Tools and strategies

California DREAMS conducted its first focus groups and surveys of middle school math students and instructors in April 2024 at Audubon Middle School in the Leimert Park neighborhood of Los Angeles. Experts solicited feedback on students’ preferences to engage with math, and learned about best practices from instructors.

Now, the research team is examining various levers of change, including use of educational software; the associated curriculum and teacher training; and methods for teachers to leverage their creativity.

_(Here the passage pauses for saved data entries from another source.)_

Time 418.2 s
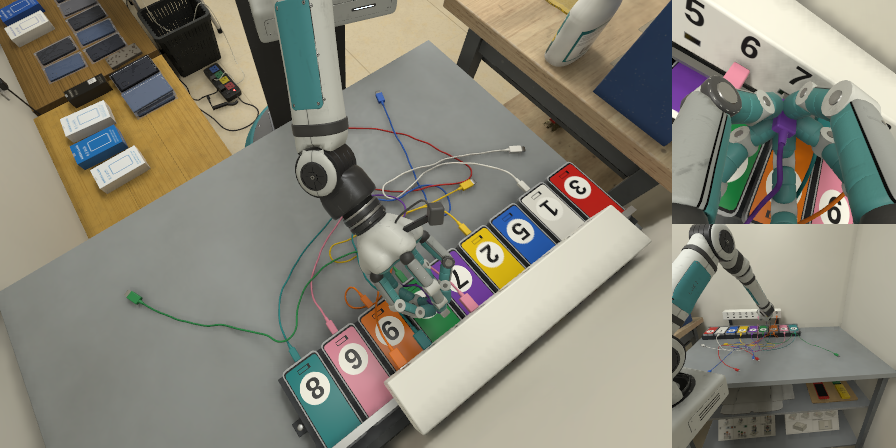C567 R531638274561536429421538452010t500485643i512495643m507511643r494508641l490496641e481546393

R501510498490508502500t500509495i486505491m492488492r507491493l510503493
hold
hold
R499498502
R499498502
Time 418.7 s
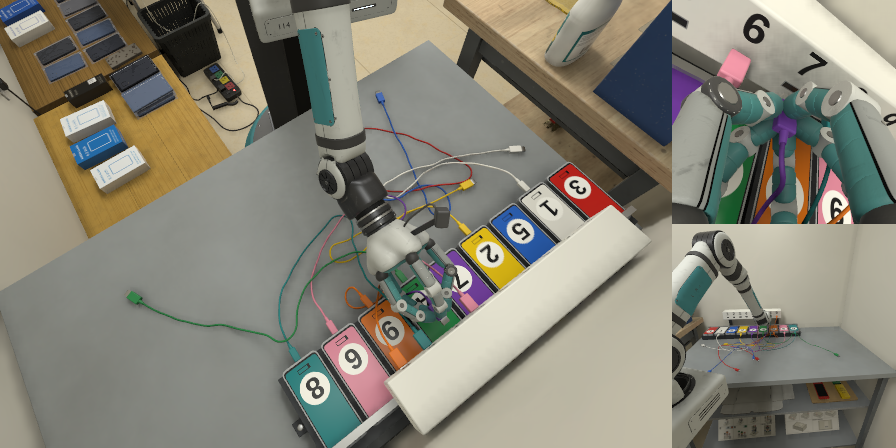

“If students don’t like it, they’re not tapping in,” Kemp said. “So, creating a training model that centers their voices and teachers’ voices to create that joy is the big goal.”

Researchers are also analyzing math software platforms already in use to inform the design of their own mathematics application. Ben Nye, director of learning sciences at the USC Institute for Creative Technologies, is leading the development of the Meridio, a platform that enables collaboration between students, with an AI-enabled backend to help teachers.

Solving real-life math problems

Although still in early development, Meridio is expected to emphasize two major features: the ability for students to work on math problems while interacting as if they are on social-media, and content personally and culturally relevant to students. The Meridio team plans to create relevance by teaching real-world problems that excite and inspire the students.

“If you’re not teaching students something in a way that shows how it aligns with their values and what they’re trying to do, it’s not going to be relevant to them,” Nye said. “Meridio will help you see where math is in the problems you find in everyday life and beyond. The idea is for these students to see the world through math goggles.”

The Meridio platform will provide the space for instruction and social applications. For example, perhaps a neighborhood has potholes that occasionally interfere with students’ daily transit. A lesson could potentially focus on fixing that specific issue, using geometry for the potholes’ shapes and analyzing costs for supplies to fill them. Each step to solving this real problem could become a math problem where students could collaborate.

Ultimately, Nye and the team will create the software platform to help generate those real-world math problems based on prompts from the users about subjects in their own lives. The software could potentially employ large language models (LLM) and AI to build problems for the students.

“Our paradigm shift here is to get students to understand and collaborate on math problems, working back from things they care about,” Nye said.

Exploring math and microelectronics

Building excitement for STEM must also extend beyond classroom activities. Kemp explained that 80 percent of students’ waking hours are spent outside of school, so after school programs and summer camps are a big priority of the California DREAMS strategy.

This summer, California DREAMS is collaborating with Change The Tune’s Studio Summer Camp, which will include 60 participants from more than 15 Los Angeles-area schools. On a special USC Discovery Day, California DREAMS will host the summer camp students at the USC John O’Brien Nanofabrication Laboratory, where they will hear from experts in the field and participate in a Cleanroom Scavenger Hunt, among other activities.

“Seeing the work firsthand and hearing from people who represent the local community can go a long way to inspiring students,” Kemp said. “We want these programs to be hotbeds that generate interest in technology and microelectronics.”

As California DREAMS accelerates its K-12 activities, the team will build models that scale anywhere and for anyone. The early results are promising. “The power of this project is that so many people from so many different spaces are coming together,” Kemp said.